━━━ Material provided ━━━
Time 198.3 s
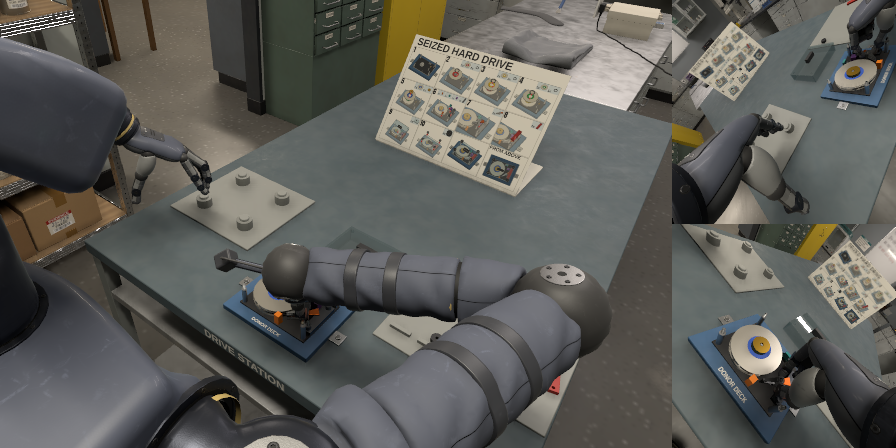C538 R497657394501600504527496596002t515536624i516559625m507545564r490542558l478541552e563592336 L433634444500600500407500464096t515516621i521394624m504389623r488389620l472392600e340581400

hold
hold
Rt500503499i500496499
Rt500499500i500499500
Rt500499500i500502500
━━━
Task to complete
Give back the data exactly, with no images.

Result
Time 198.3 s
C538 R497657394501600504527496596002t515536624i516559625m507545564r490542558l478541552e563592336 L433634444500600500407500464096t515516621i521394624m504389623r488389620l472392600e340581400

hold
hold
Rt500503499i500496499
Rt500499500i500499500
Rt500499500i500502500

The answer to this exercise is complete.